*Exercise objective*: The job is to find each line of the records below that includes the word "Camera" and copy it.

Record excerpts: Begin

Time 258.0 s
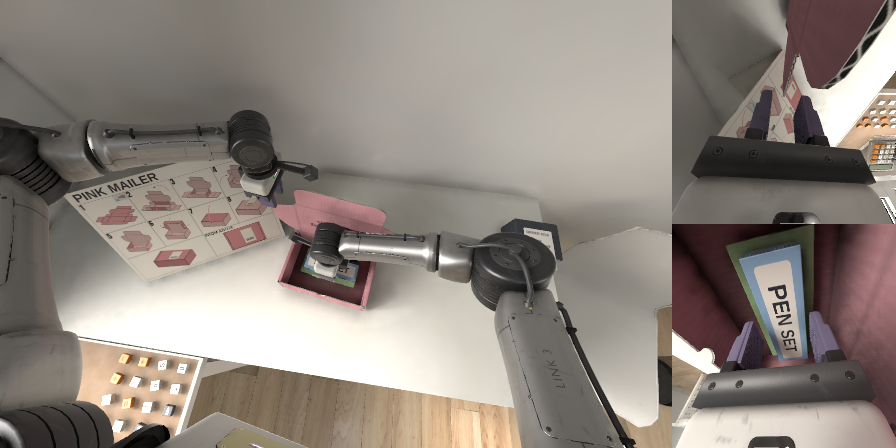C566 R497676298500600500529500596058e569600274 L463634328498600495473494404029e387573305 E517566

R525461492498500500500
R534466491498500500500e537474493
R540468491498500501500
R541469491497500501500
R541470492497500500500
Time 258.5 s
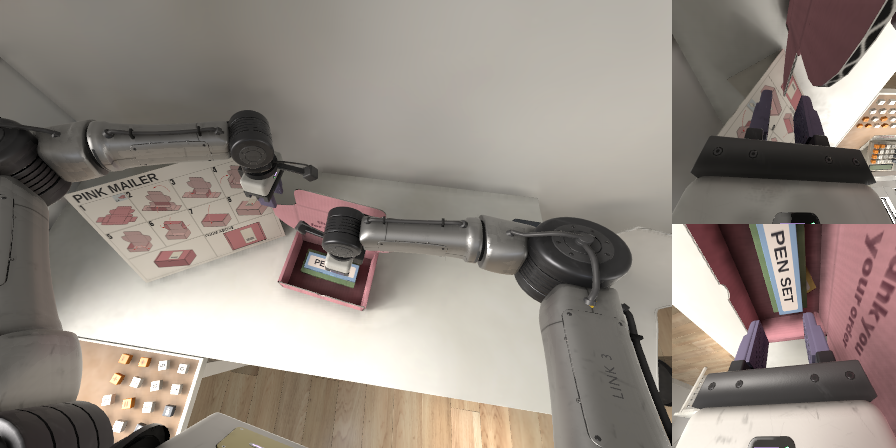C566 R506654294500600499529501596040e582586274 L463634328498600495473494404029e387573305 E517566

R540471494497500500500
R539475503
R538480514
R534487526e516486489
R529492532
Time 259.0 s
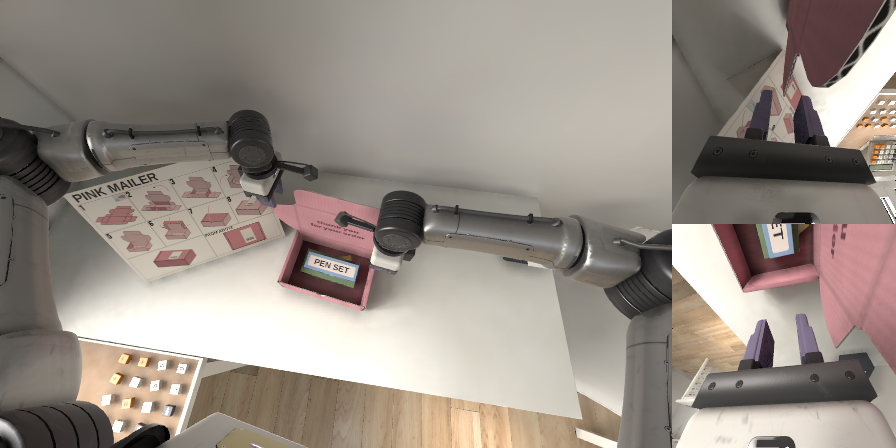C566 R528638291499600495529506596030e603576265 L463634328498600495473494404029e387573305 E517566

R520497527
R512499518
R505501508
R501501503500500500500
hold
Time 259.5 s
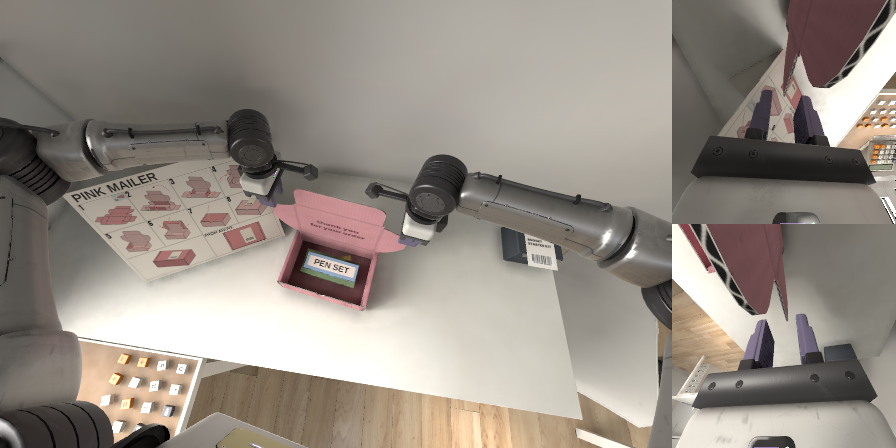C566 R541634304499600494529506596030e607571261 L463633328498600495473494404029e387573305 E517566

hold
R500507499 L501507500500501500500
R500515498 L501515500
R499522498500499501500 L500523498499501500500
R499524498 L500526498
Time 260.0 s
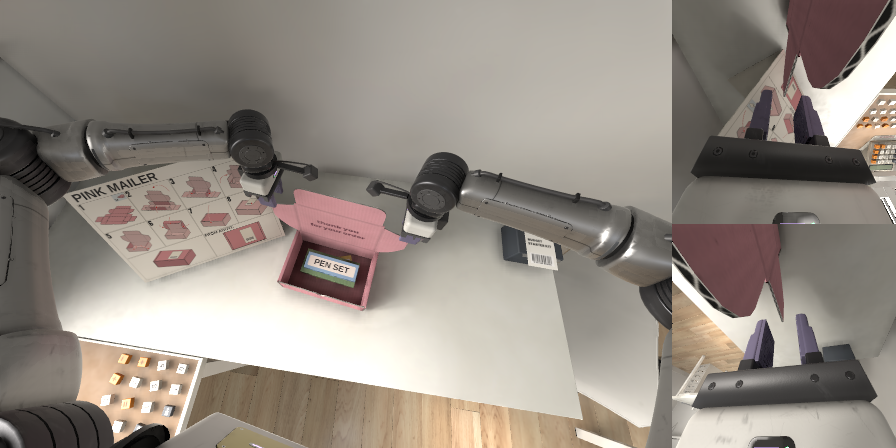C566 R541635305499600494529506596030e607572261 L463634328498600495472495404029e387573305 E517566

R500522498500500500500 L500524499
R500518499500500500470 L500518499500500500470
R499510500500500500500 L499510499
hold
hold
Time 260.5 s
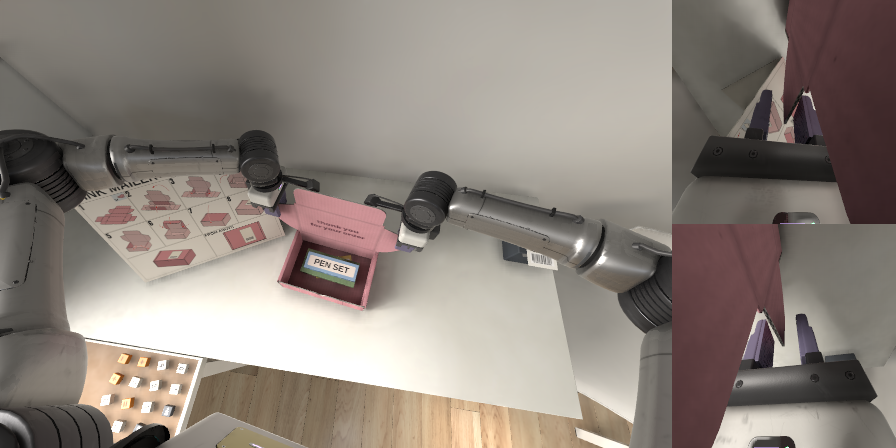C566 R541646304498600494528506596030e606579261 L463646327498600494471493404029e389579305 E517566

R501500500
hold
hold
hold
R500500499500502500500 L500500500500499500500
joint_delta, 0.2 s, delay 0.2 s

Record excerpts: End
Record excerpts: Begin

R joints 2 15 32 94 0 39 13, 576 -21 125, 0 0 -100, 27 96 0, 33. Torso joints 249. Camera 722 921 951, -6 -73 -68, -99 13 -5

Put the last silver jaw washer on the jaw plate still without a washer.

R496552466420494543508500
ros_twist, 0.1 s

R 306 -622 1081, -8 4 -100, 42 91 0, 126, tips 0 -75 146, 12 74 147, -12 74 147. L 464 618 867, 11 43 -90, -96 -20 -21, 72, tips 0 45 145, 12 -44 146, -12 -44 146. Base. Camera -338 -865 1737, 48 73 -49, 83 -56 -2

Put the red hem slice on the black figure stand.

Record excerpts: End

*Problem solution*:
R joints 2 15 32 94 0 39 13, 576 -21 125, 0 0 -100, 27 96 0, 33. Torso joints 249. Camera 722 921 951, -6 -73 -68, -99 13 -5
R 306 -622 1081, -8 4 -100, 42 91 0, 126, tips 0 -75 146, 12 74 147, -12 74 147. L 464 618 867, 11 43 -90, -96 -20 -21, 72, tips 0 45 145, 12 -44 146, -12 -44 146. Base. Camera -338 -865 1737, 48 73 -49, 83 -56 -2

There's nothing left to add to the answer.